The company earned an adjusted $1.30 per share on revenue of $980.8 million. Analysts expected a profit of 78 cents per share on revenue of $880 million, according to LSEG.
Hasbro also raised its full-year earnings guidance, “fueled by performance in our Wizards business,” CFO Gina Goetter said in a statement. “Despite a dynamic macro environment, the strength of our diversified business and cost productivity initiatives support our updated outlook.”
HAS 5-day chart
— Fred Imbert
Honda, Toyota shares rally on U.S.-Japan trade deal announcement
U.S.-listed shares of Honda Motor and Toyota popped in the premarket after Trump announced a trade deal between the U.S. and Japan.
Honda traded 11% higher, while Toyota jumped nearly 13%.
HMC and TM 5-day chart
— Fred Imbert
U.S. stock futures turn slightly higher after Trump announces trade deal with Japan
U.S. stock futures turned slightly higher on Tuesday night after President Donald Trump announced a “massive” trade deal with Japan.
S&P 500 futures last traded around 0.1%, while Dow futures advanced 92 points, or 0.2%. Nasdaq 100 futures were near flat.
Trump posted about the development on Truth Social, saying that as part of the agreement, Japanese goods will be subject to a 15% “reciprocal” tariff.
Read more about the deal from CNBC’s Lim Hui Jie here.
— Darla Mercado
Health care, a 2025 laggard, puts up a strong showing Tuesday
The sleepy health-care sector, which is off 3% in 2025, was the big winner on Tuesday.

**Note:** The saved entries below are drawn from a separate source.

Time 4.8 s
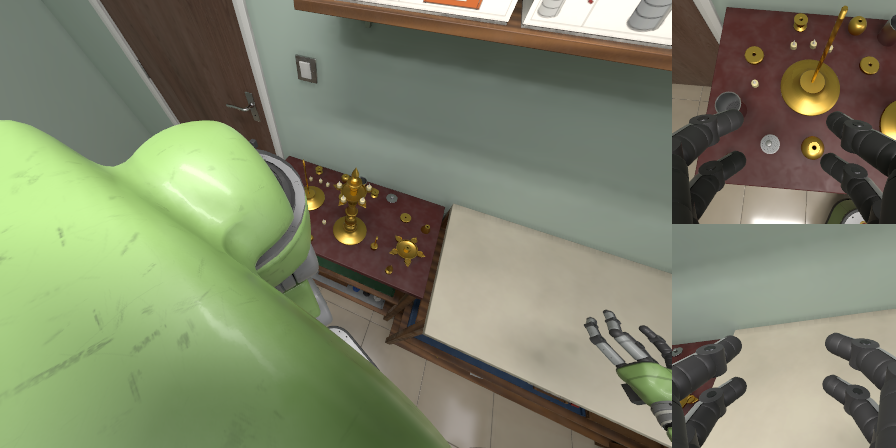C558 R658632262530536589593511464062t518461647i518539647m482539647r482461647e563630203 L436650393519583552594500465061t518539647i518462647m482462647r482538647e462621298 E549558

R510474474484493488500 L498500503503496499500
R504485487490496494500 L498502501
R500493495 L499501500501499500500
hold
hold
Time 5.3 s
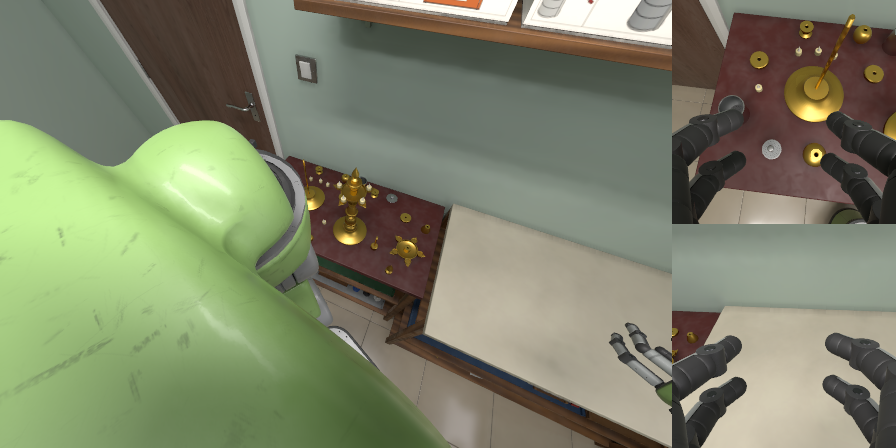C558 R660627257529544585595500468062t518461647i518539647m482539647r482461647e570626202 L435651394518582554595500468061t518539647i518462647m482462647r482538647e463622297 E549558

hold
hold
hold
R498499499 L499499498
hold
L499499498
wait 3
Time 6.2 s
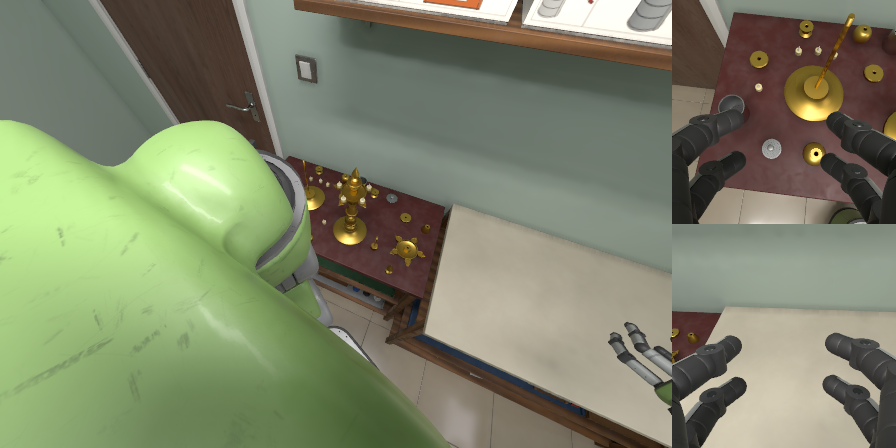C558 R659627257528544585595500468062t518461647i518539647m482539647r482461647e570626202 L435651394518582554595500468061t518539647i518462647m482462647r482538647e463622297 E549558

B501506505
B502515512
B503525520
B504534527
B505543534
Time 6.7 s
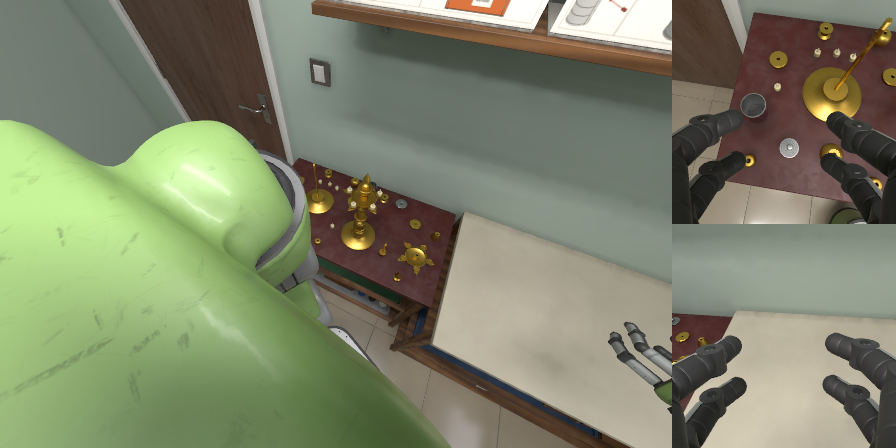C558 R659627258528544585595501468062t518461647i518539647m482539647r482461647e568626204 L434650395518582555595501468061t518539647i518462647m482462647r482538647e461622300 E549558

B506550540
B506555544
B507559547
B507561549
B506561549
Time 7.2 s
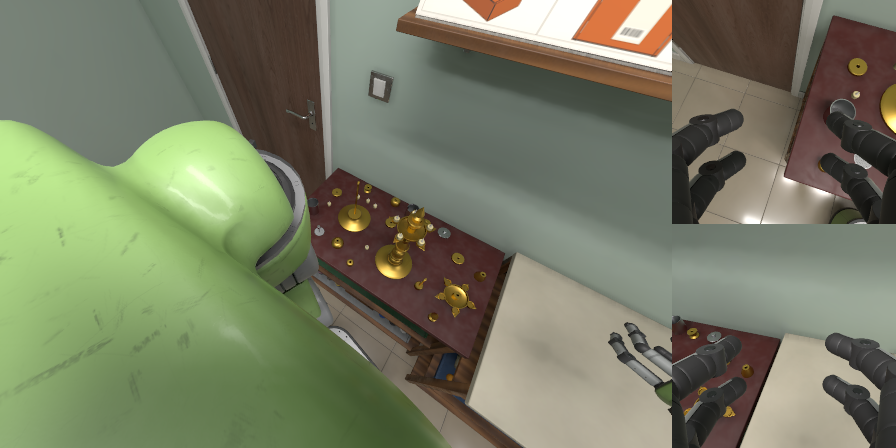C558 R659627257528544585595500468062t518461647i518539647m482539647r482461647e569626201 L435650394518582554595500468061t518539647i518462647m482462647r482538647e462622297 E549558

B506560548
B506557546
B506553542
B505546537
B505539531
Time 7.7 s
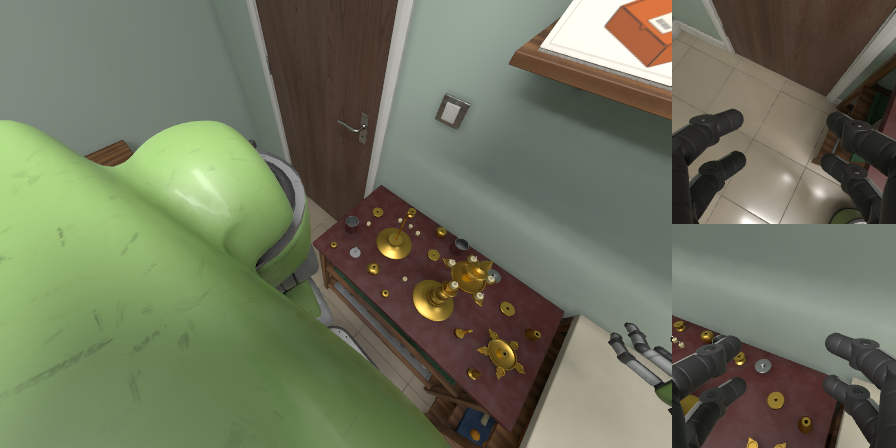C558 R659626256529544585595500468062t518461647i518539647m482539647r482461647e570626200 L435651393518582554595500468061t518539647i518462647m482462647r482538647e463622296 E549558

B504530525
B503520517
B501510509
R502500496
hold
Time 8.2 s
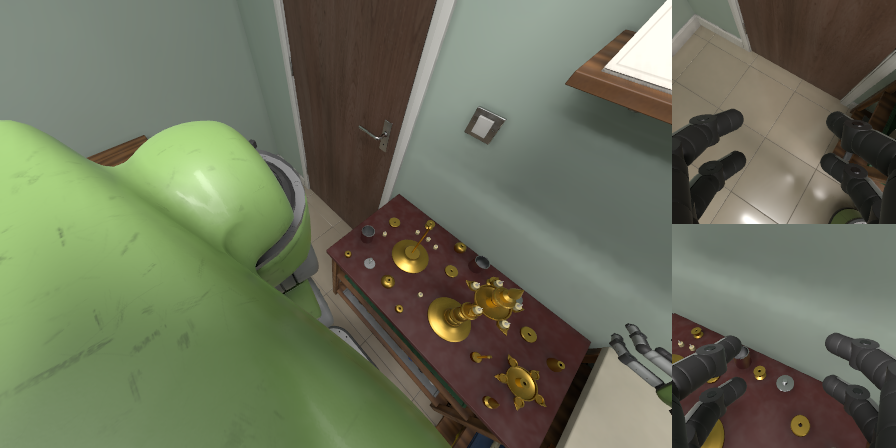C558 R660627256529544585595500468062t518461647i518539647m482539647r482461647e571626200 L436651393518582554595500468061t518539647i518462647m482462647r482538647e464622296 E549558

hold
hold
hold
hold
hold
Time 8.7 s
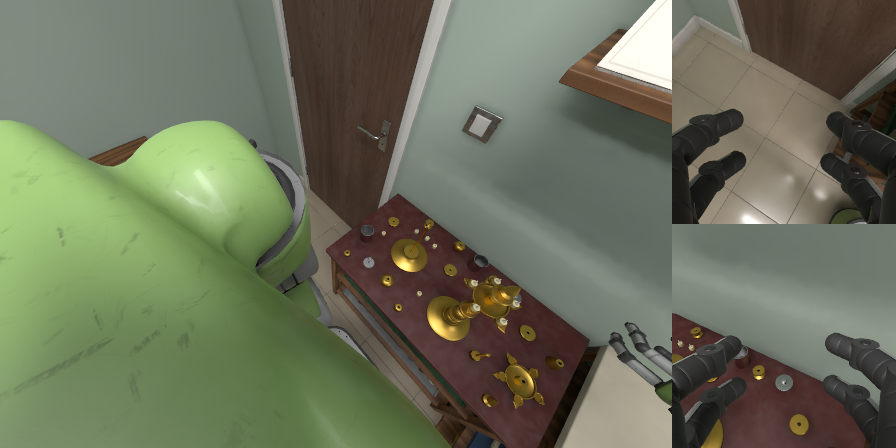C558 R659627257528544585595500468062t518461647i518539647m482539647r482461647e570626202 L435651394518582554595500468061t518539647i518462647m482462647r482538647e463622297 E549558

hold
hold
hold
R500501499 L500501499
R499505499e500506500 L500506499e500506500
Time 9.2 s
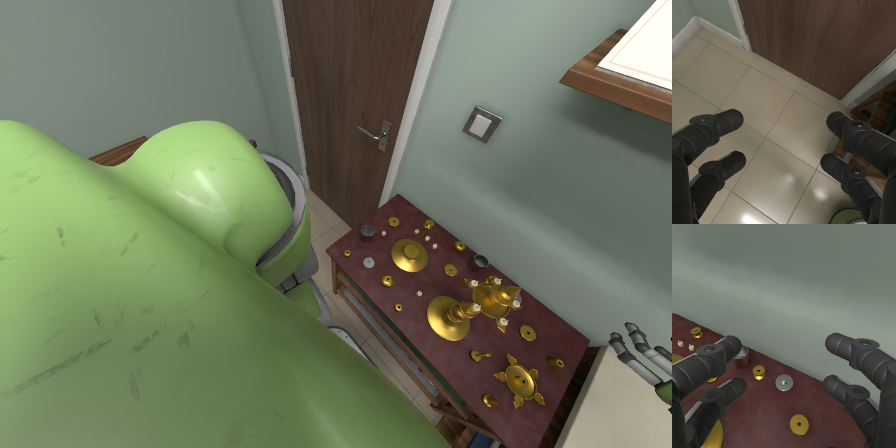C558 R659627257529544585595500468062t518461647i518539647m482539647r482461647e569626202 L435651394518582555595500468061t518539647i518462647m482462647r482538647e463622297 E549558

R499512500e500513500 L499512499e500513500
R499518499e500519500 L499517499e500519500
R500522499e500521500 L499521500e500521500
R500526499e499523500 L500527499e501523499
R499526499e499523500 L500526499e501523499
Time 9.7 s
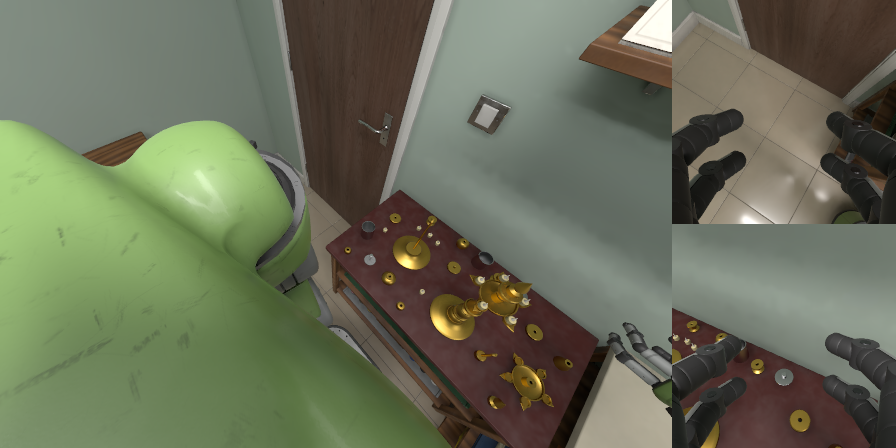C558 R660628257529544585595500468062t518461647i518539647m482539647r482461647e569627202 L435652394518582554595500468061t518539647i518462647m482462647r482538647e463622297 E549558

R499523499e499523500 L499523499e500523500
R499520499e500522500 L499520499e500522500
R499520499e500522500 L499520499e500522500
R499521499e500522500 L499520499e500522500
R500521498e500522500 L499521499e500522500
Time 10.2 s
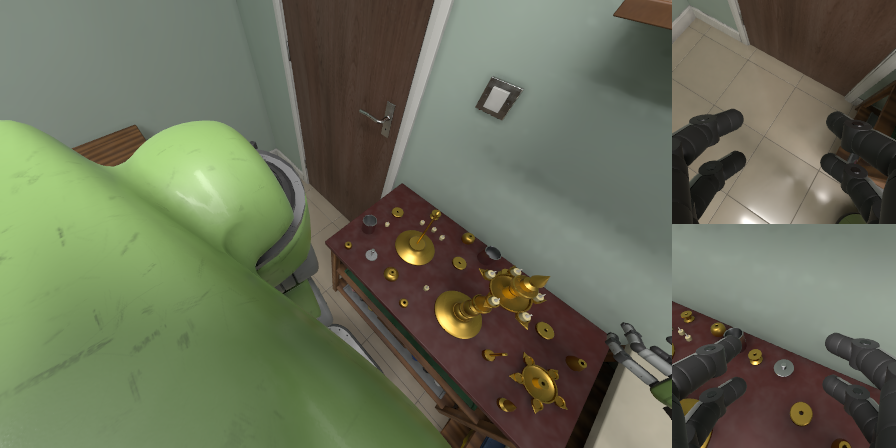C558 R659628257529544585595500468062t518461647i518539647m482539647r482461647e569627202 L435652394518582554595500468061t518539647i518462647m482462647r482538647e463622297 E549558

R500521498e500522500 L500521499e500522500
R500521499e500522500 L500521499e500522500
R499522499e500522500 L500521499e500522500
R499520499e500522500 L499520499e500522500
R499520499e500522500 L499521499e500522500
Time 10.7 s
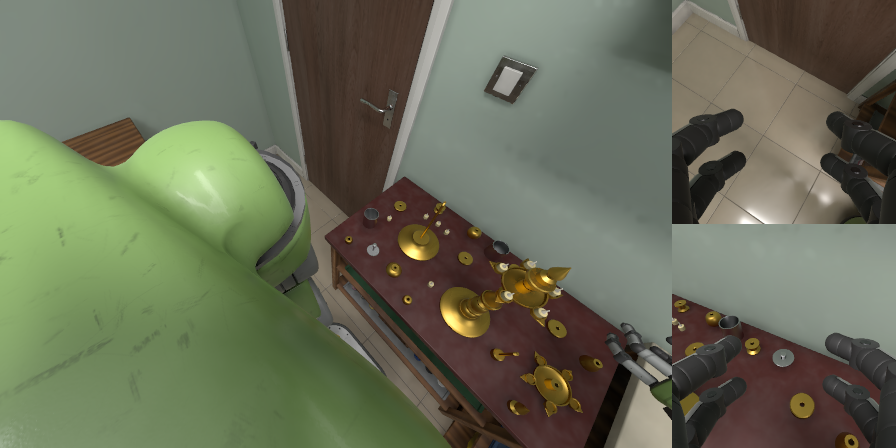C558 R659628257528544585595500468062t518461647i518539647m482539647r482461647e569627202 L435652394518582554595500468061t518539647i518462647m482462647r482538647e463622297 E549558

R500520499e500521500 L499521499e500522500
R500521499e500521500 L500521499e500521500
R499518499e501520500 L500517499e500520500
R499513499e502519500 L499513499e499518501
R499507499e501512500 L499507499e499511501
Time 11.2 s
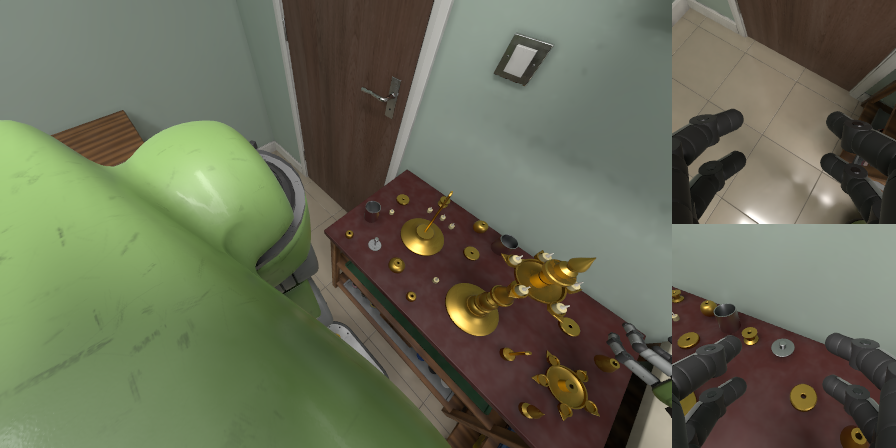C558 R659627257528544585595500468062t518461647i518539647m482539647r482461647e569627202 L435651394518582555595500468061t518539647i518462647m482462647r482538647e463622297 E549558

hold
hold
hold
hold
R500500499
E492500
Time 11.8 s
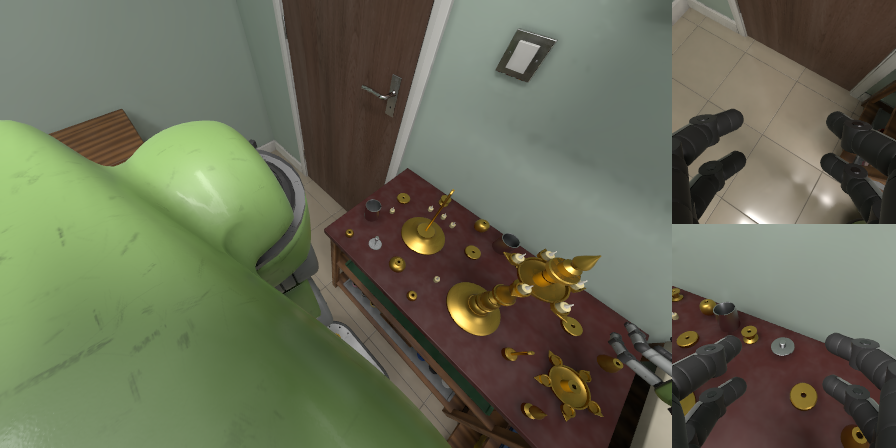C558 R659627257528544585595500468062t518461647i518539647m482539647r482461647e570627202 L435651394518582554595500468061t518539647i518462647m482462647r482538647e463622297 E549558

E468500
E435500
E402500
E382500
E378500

Health care rose 1.9% on Tuesday while investors took a step back from tech names. The information technology sector lost 1% during the session, dragged lower by losses in Nvidia and Broadcom.
IQVIA emerged as the leader in the health-care sector on Tuesday, leaping nearly 18% and posting its best day ever – dating back to its 2013 initial public offering as Quintiles. Shares of the health information technology company rose on the heels of a second-quarter beat on the top and bottom lines.
IQVIA in the past day
See the stocks moving after hours
The Texas Instruments headquarters in Dallas, Texas, US, on Sunday, Jan. 21, 2024.
N. Johnson | Bloomberg | Getty Images
These are some of the stocks making notable moves after hours:
- Texas Instruments — The maker of analog and embedded processing chips tumbled more than 9% after second-quarter sales and earnings topped Wall Street estimates, while the low end of third-quarter guidance fell short. The stock had soared 46% over the past three months before the results.
- CoStar Group — Shares of the online real estate marketplace rose 1% after the company reported better-than-expected earnings for the second quarter. CoStar earned 17 cents per share, excluding items, on $781.3 million in revenue, while analysts polled by FactSet anticipated 14 cents per share and $772.2 million in revenue.
- Enphase Energy — Shares slid more than 5%. Despite earnings for the second quarter topping Wall Street expectations, the company said to expect current-quarter revenue between $330 million and $370 million versus a consensus estimate of $368 million from analysts polled by LSEG.
Click here for the full list.
— Alex Harring
Stock futures are near flat
Stock futures tied to the Dow, S&P 500 and Nasdaq 100 were all little changed shortly after 6 p.m. ET.